Characteristic coordinates

We realize that lines $x+ct=\const$ and $x-ct=\const$ play a very special role in our analysis. We call these lines characteristics. Let us introduce characteristic coordinates \begin{equation} \left\{\begin{aligned} &\xi=x+ct,\\ &\eta=x-ct. \end{aligned}\right. \label{eq-2.4.1} \end{equation}

Proposition 1. \begin{equation} u_{tt}-c^2u_{xx}=-4c^2u_{\xi \eta}. \label{eq-2.4.2} \end{equation}

Proof. From (\ref{eq-2.4.1}) we see that $x=\frac{1}{2}(\xi+\eta)$ and $t=\frac{1}{2c}(\xi-\eta)$ and therefore due to chain rule $v_\xi = \frac{1}{2}v_x+\frac{1}{2c}v_t$ and $v_\eta = \frac{1}{2}v_x-\frac{1}{2c}v_t$ and therefore \begin{equation*} -4c^2u_{\xi\eta}= -(c\partial_x+\partial_t) (c\partial_x-\partial_t)u=u_{tt}-c^2u_{xx}. \tag*{QED} \end{equation*}

Therefore wave equation (2.3.1) [(2.3.1) means (1) from Section 2.3)] becomes in the characteristic coordinates \begin{equation} u_{\xi\eta}=0 \label{eq-2.4.3} \end{equation} which we rewrite as $(u_\xi)_\eta=0\ \implies u_\xi =\phi'(\xi)$ (really, $u_\xi$ should not depend on $\eta$ and it is convenient to denote by $\phi(\xi)$ the primitive of $u_\xi$).
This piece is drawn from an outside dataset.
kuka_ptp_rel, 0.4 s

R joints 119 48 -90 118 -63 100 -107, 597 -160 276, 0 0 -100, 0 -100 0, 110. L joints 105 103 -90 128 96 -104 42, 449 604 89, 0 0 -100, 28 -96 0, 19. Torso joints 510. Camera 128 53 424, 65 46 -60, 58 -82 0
Then $(u-\phi(\xi))_\xi =0 \implies u-\phi(\xi)=\psi(\eta)$ (due to the same arguments) and therefore \begin{equation} u=\phi(\xi)+\psi(\eta) \label{eq-2.4.4} \end{equation} is the general solution to (\ref{eq-2.4.3}).
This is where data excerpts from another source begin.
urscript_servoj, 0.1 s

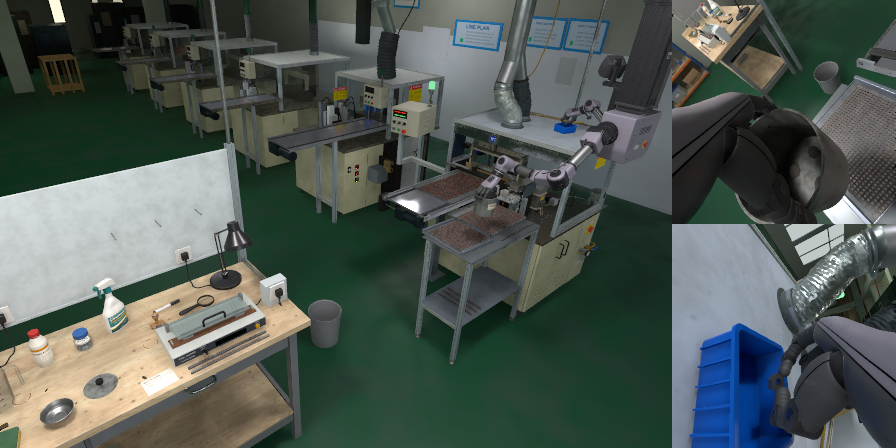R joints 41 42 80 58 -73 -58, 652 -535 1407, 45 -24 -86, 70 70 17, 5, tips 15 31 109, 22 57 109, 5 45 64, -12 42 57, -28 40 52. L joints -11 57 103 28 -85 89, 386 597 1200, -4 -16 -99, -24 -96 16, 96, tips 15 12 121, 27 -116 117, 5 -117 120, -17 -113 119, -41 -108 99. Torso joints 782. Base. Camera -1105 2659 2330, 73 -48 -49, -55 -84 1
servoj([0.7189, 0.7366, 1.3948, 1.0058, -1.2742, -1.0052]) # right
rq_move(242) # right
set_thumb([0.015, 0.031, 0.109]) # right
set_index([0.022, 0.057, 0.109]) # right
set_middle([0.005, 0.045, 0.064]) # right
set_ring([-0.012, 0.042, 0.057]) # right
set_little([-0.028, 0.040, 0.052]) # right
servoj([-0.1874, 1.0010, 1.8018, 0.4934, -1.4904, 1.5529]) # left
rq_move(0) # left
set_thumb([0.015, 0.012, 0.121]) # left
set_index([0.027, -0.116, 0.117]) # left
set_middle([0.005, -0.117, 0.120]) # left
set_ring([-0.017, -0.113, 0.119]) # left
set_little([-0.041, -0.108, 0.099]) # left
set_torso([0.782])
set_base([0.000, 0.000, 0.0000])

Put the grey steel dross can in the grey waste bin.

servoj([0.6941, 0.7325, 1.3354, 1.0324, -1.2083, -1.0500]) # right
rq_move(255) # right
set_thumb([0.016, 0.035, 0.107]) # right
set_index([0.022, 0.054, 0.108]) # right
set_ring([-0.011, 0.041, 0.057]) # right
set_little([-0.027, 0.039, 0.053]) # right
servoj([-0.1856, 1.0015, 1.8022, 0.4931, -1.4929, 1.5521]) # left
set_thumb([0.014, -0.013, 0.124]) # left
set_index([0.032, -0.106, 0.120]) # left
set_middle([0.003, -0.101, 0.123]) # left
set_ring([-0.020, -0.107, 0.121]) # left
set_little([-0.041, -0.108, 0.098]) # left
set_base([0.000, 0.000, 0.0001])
Application of characteristic coordinates

Example 1. Consider Goursat problem for (\ref{eq-2.4.3}): \begin{gather*} u_{\xi\eta}=0\qquad \text{as } \xi>0,\eta>0\\[3pt] u|_{\eta=0}=g(\xi)\qquad \text{as }\xi>0 ,\\[3pt] u|_{\xi=0}=h(\eta)\qquad \text{as } \eta>0 \end{gather*} where $g$ and $h$ must satisfy compatibility condition $g(0)=h(0)$ (really $g(0)=u(0,0)=h(0)$).
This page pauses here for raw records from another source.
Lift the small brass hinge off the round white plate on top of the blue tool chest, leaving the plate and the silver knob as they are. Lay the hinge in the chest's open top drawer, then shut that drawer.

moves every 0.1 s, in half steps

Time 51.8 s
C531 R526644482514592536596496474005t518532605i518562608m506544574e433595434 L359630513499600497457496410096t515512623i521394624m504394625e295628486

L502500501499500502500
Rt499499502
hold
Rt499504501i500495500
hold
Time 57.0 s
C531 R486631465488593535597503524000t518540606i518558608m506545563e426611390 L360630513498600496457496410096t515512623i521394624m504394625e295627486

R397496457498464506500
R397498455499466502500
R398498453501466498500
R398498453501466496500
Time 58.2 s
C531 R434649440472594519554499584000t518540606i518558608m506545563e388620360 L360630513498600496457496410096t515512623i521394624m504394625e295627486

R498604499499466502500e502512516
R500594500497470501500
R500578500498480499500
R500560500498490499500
Then one can see easily that $u(\xi,\eta)=g(\xi)+h(\eta)-g(0)$ solves Goursat problem.

Plugging (\ref{eq-2.4.1}) into (\ref{eq-2.4.4}) we get for a general solution (2.3.1) \begin{equation} u=\phi (x+ct)+\psi(x-ct) \label{eq-2.4.5} \end{equation} which is exactly (2.3.7).

D'Alembert formula

So far we achieved nothing new. Consider now IVP: \begin{align} &u_{tt}-c^2u_{xx}=f(x,t),\label{eq-2.4.6} \\[3pt] &u|_{t=0}=g(x),\label{eq-2.4.7}\\[3pt] &u_t|_{t=0}=h(x). \label{eq-2.4.8} \end{align} It is convenient for us to assume that $g=h=0$. Later we will get rid of this assumption. Rewriting (\ref{eq-2.4.6}) as \begin{equation*} \tilde{u}_{\xi\eta}= -\frac{1}{4c^2}\tilde{f}(\xi,\eta ) \end{equation*} (where $\tilde{u}$ etc means that we use characteristic coordinates) we get after integration \begin{equation*} \tilde{u}_{\xi}= -\frac{1}{4c^2}\int^\eta \tilde{f}(\xi,\eta' ) \,d\eta'= -\frac{1}{4c^2}\int_\xi ^\eta \tilde{f}(\xi,\eta') \,d\eta' {\color{red}{+ \phi'(\xi)}} \end{equation*} with an indefinite integral in the middle. Note that $t=0$ means exactly that $\xi=\eta$, but then $u_\xi=0$ there. Really, $u_\xi$ is a linear combination of $u_t$ and $u_x$ but both of them are $0$ as $t=0$. Therefore $\phi'(\xi)=0$ and \begin{equation*} \tilde{u}_{\xi}= \frac{1}{4c^2}\int^\xi_\eta \tilde{f}(\xi,\eta' )\,d\eta' \end{equation*} where we flipped limits and changed sign.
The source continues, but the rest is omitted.